Indulgence - Restraint

In 2007, Bulgarian linguist and multi-scholar Michael Minkov wrote a book in which he analysed data from the World Values Survey (www.wvs.org) at country level. Michael reproduced some of Geert’s dimensions, for instance, long-term orientation, which he called Flexumility (long-term) versus Monumentalism (short-term). Since the WVS data were more recent and the country sample was larger, Geert replaced the existing “LTO-CVS” scores with Minkov’s “LTO-WVS”

Minkov also found a new dimension. This could be expected, because the WVS did not limit itself to workplace-related questions. There were also questions about happiness and life satisfaction.

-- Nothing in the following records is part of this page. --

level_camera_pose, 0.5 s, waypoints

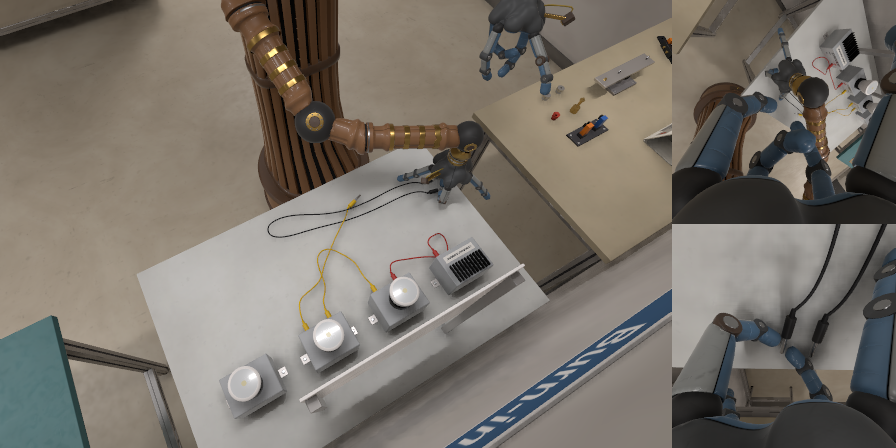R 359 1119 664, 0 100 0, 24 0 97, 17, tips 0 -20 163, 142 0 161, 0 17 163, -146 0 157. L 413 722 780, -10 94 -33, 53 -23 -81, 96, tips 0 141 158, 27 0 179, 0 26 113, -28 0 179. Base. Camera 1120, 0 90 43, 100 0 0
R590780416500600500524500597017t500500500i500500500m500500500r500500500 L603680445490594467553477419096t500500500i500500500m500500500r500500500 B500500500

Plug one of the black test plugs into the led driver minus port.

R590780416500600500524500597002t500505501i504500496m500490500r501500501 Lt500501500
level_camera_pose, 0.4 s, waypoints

Minkov called the resulting dimension “Indulgence” versus “Restraint”. Geert included the dimension in the 2010 edition of Cultures and Organizations, Software of the Mind.

Sample questions for the Indulgence versus Restraint dimension (IvR) are “Are you a happy person?”  and, reversely, “Do other people or circumstances ever prevent you from doing what you really want to?”

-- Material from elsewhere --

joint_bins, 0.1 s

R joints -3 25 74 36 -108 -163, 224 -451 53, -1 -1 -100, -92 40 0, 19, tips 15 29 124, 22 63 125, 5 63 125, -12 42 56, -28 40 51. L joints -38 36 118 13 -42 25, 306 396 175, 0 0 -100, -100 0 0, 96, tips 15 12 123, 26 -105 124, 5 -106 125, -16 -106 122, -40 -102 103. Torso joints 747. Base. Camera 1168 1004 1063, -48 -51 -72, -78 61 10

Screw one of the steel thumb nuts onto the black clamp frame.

Listen to Geert tell how he and Michael Minkov (picture) developed the dimension  of Indulgence vs Restraint .

Click here to listen to Geert explain Indulgence vs Restraint

Professional impact

Geert Hofstede’s main creative idea has been to create a new paradigm: linear “dimensions” of culture, in analogy to the three spatial dimensions we all know. This led to easy-to-use scales between roughly 0 and 100 per dimension. The dimensions derived their value from being based on a huge, 40-country well-matched sample of solid empirical data taken from individuals at all organizational levels, then averaged across groups. This has enabled cross-cultural comparisons in a multitude of fields. Geert paradigm of dimensions of culture has since then been replicated by a vast number of researchers, increasing the number of countries covered. It is hard to overestimate the importance of Geert’s contribution.

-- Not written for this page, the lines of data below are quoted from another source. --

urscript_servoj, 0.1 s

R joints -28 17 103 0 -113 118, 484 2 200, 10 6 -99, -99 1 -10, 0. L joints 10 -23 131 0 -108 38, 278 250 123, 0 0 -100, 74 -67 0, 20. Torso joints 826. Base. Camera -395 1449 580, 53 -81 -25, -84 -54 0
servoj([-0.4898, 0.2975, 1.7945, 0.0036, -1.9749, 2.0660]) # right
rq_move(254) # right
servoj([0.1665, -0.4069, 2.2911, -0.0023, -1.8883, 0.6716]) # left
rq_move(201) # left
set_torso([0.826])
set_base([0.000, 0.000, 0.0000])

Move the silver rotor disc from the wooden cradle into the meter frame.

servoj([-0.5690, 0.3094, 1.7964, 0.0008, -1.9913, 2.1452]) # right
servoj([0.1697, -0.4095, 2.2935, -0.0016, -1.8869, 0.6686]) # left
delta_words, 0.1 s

Dimension are important to Geert. Listen how he explains this, and how people reacted to this model.

Personal Impact

For Geert, the impact that touched him the most, are the personal stories. Many are the cases where people have thanked him for clarifying their minds, changing their lives, or even saving their marriages. In these cases, Geert’s work had helped them to understand the motivation behind their own actions and emotions, as well as those of their partners or colleagues. This helped them to avoid anger and frustration.

Here Geert talks about how important the personal impact of his work is for him personally.

Culture’s Consequences

At 51 years of age, Geert had his first breakthrough. Culture’s Consequences: International Differences in Work-Related Values, was published in 1980 by Sage Publications. It marked the beginning of dimensional comparative cross-cultural study. The book took some years to take off. Today it has gone through all the stages from anathema to acceptance to paradigmatic normal science.

Geert reworked Culture’s Consequences after his retirement in 2001, including new work done by researchers who, by then, had started replicating his work. He added the dimension of Long-term versus Short-term orientation. 

Some of the correspondence during the prepublication period of Culture’s Consequences, a title Sara Miller McCune suggested. After 19(!) letters of rejections by other publishers, SAGE Publishing decided to publish the book.

Listen to Geert telling the publication of Culture's Consequences

Cultures and Organizations

Cultures and Organisations, Software of the Mind was published as the “textbook” version of Culture’s Consequences by McGraw Hill in 1991. Its subtitle – Intercultural Cooperation and its Importance for Survival – was proposed by the publisher. Geert was adamant about also including his own subtitle as you can read in the letter.

A second edition was published in 2005, with Gert Jan Hofstede; and a third in 2010 with Gert Jan and Michael Minkov. This 2010 edition is the only book with all six of the dimensions. Because various studies underlie the data, the number of countries differs per dimensions (from 76 to 93).

The different editions were so far translated in: Bulgarian, Chinese, Czech, Korean, Danish, Dutch, Finnish, French, German, Georgian, Hungarian, Italian, Japanese, Norwegian, Polish, Portuguese, Romanian, Spanish, Swedish and Vietnamese.